Et pourtant, combien de chemin parcouru depuis Slurch, non paginé, publié en collaboration avec La Barre du jour en 1970 et Cé tellement « cute » des enfants, pièce de théâtre publiée par l’UQAM en 1974, puis par les Quinze l’année suivante. Tant et si bien que certains en ont même oublié qu’elle a écrit pour la télévision et qu’elle a été poète à une époque de sa vie! « Quand on me demande combien de temps j’ai pris à écrire le livre qui vient de paraître, je réponds un mois, deux mois, ou parfois trois mois. Ce qui représente le temps à mettre sur papier ce qui a mûri pendant dix ans et que j’ai écrit plus d’une fois… »

Il est vrai que Marie-Francine Hébert, grand-mère depuis peu, est tellement attitrée à la littérature jeunesse qu’on ignore parfois qu’elle a fait autre chose et encore récemment. En effet, paraissait en 2009 chez Québec Amérique L’âme du fusil, son premier roman destiné aux adultes.
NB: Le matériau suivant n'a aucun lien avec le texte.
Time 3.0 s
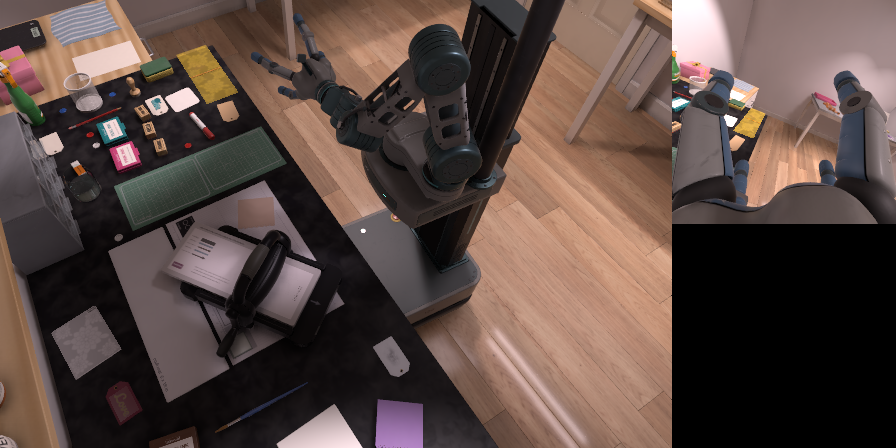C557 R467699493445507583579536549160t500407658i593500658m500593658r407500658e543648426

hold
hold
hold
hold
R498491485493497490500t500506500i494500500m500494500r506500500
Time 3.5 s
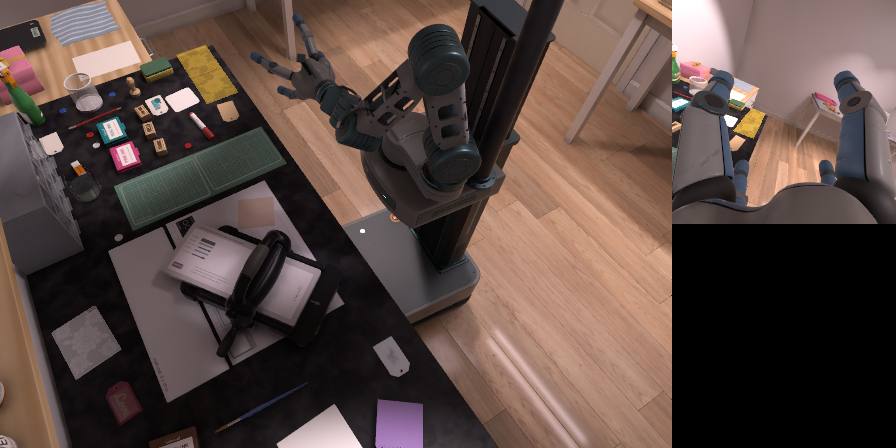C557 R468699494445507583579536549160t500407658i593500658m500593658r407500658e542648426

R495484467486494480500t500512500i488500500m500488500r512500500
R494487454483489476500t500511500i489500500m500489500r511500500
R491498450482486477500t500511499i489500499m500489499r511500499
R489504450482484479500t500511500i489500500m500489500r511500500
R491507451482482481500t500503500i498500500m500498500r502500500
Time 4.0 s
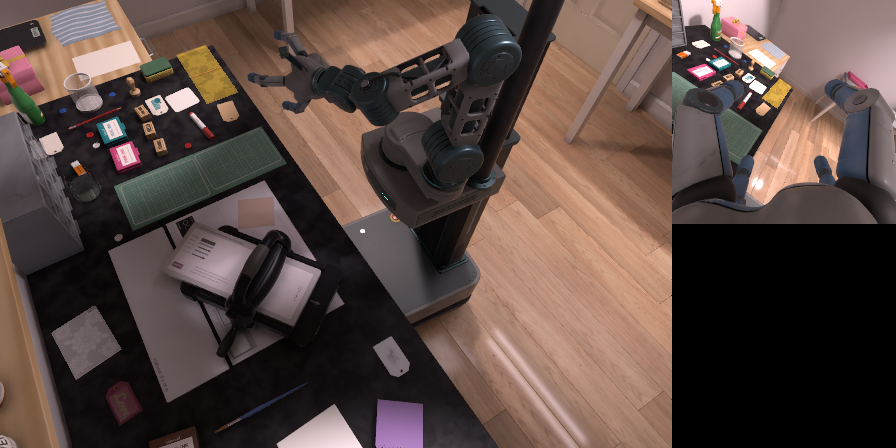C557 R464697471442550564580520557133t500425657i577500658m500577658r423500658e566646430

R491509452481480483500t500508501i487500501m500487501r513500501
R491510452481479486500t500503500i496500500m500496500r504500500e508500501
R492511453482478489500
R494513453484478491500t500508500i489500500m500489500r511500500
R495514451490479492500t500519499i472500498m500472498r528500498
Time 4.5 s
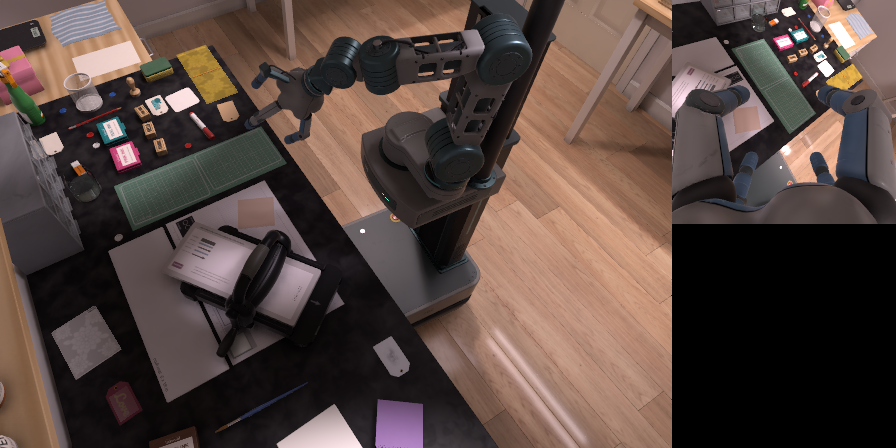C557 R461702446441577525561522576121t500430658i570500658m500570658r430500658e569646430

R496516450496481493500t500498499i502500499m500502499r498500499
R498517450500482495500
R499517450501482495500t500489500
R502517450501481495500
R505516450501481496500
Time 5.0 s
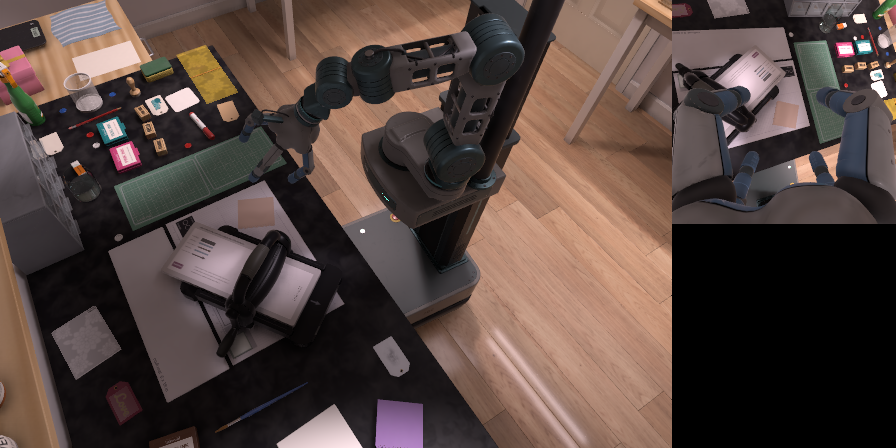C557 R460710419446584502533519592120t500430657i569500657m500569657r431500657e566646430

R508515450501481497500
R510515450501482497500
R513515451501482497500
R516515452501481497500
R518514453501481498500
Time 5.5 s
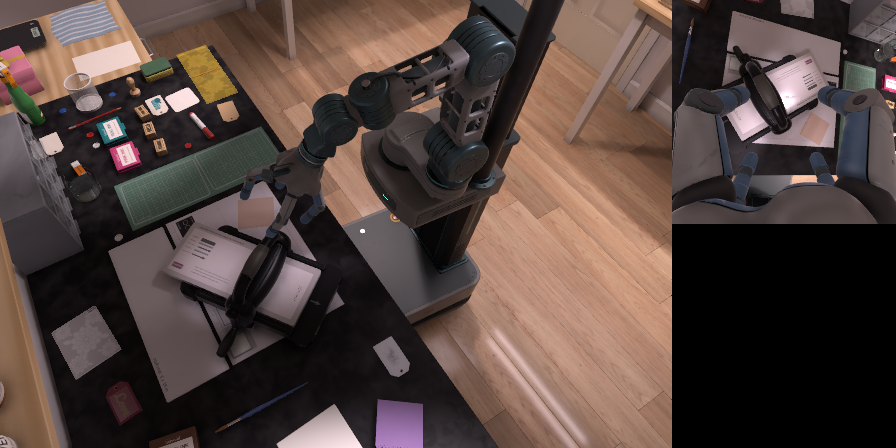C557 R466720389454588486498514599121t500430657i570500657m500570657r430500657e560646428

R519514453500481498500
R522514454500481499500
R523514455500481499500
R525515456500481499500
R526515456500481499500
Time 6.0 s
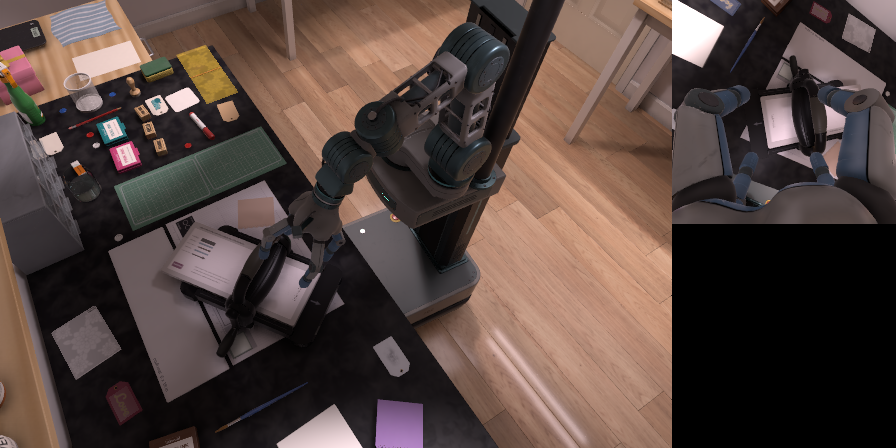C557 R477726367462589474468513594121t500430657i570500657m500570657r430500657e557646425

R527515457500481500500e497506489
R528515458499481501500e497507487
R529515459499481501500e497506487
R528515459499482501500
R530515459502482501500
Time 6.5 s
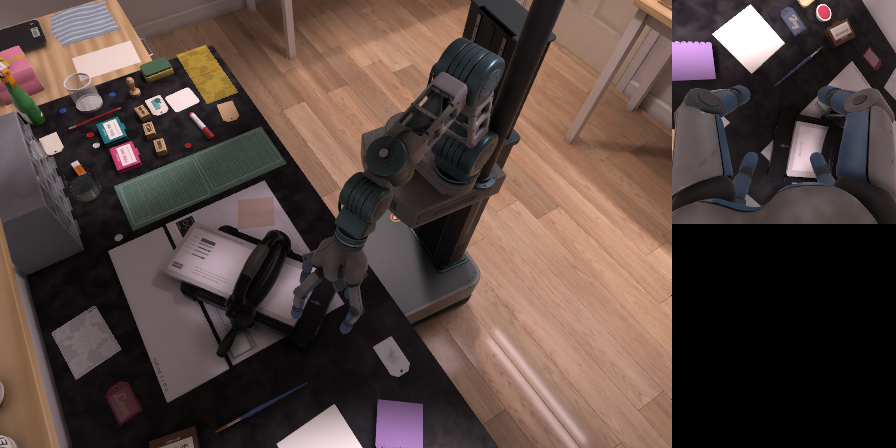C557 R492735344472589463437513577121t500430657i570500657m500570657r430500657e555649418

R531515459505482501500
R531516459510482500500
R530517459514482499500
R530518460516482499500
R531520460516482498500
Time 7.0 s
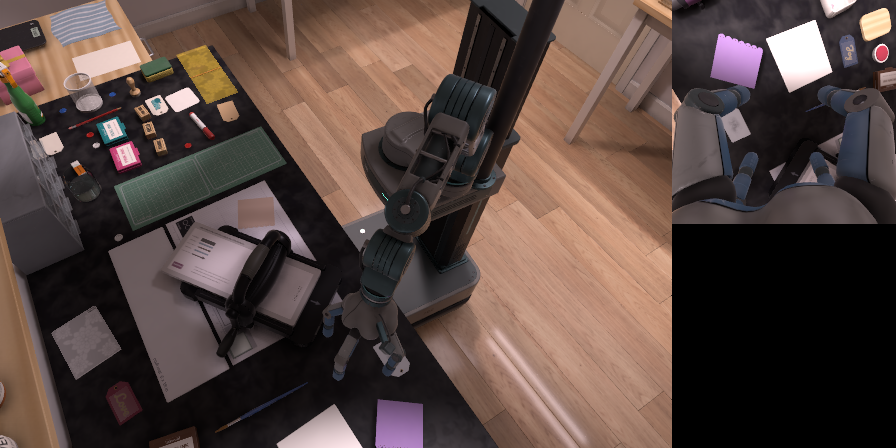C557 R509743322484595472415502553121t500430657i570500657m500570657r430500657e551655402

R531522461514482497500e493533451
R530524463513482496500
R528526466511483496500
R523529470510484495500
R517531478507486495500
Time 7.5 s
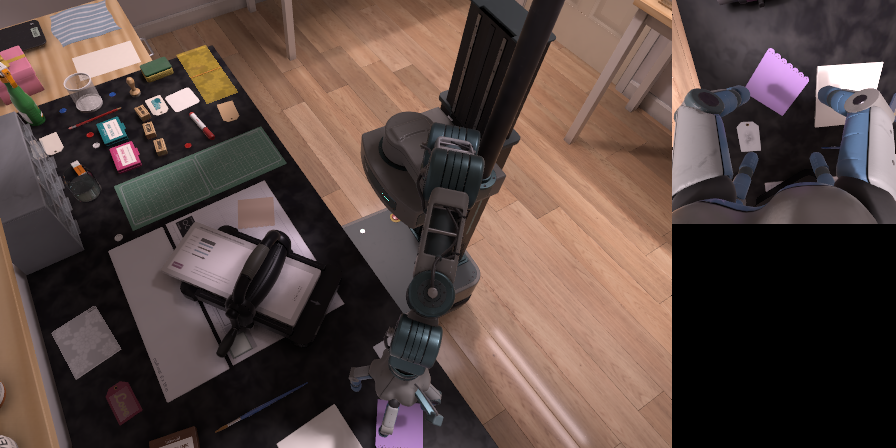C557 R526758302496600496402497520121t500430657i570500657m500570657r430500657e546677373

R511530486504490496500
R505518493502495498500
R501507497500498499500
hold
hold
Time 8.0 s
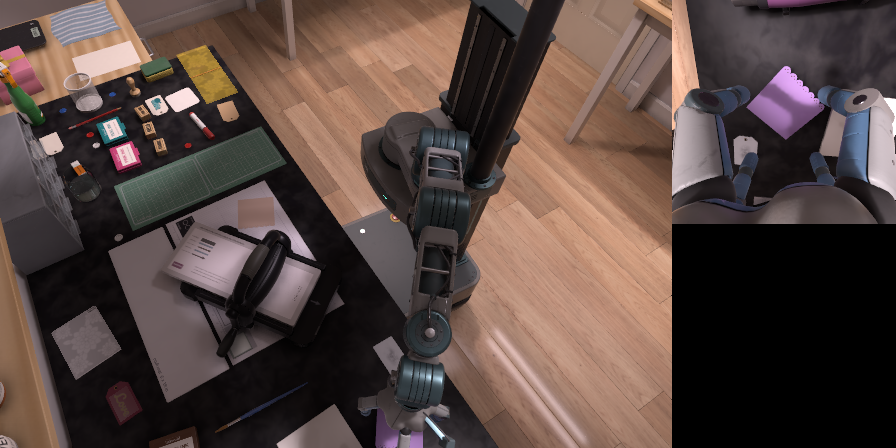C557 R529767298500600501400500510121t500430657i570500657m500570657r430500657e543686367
Illustré par sa fille Lou Beauchesne, L’âme du fusil est la première collaboration mère-fille, laquelle se poursuit avec Minou, Minou, paru aux éditions Planète Rebelle il y a quelques mois. « Si ce livre existe, c’est grâce à Lou. C’est elle qui a ressorti un texte que j’avais écrit à son intention quand Minou, qui avait été notre compagnon pendant vingt ans, est mort. Elle trouvait que le texte méritait d’être diffusé et avait envie de l’illustrer. »

Minou, Minou raconte l’histoire d’un chat, du jour de son adoption à ses derniers moments. Écrit pour consoler celle qui venait de perdre celui qui avait son fidèle compagnon, le texte se déploie et prend son envol en devenant l’album qu’il est maintenant. « Le chagrin est quelque chose d’universel, m’a glissé Lou en avril dernier quand elle m’a présenté Minou, Minou. C’est pour ça que je voulais partager cette histoire avec d’autres. »

Le résultat est à l’image de tous les livres de Marie-Francine Hébert. Fort, grave, mais avec une tendresse immense. Minou, grâce à son auteure, est un formidable narrateur. Minou, par l’entremise de son illustratrice, est illustratrice.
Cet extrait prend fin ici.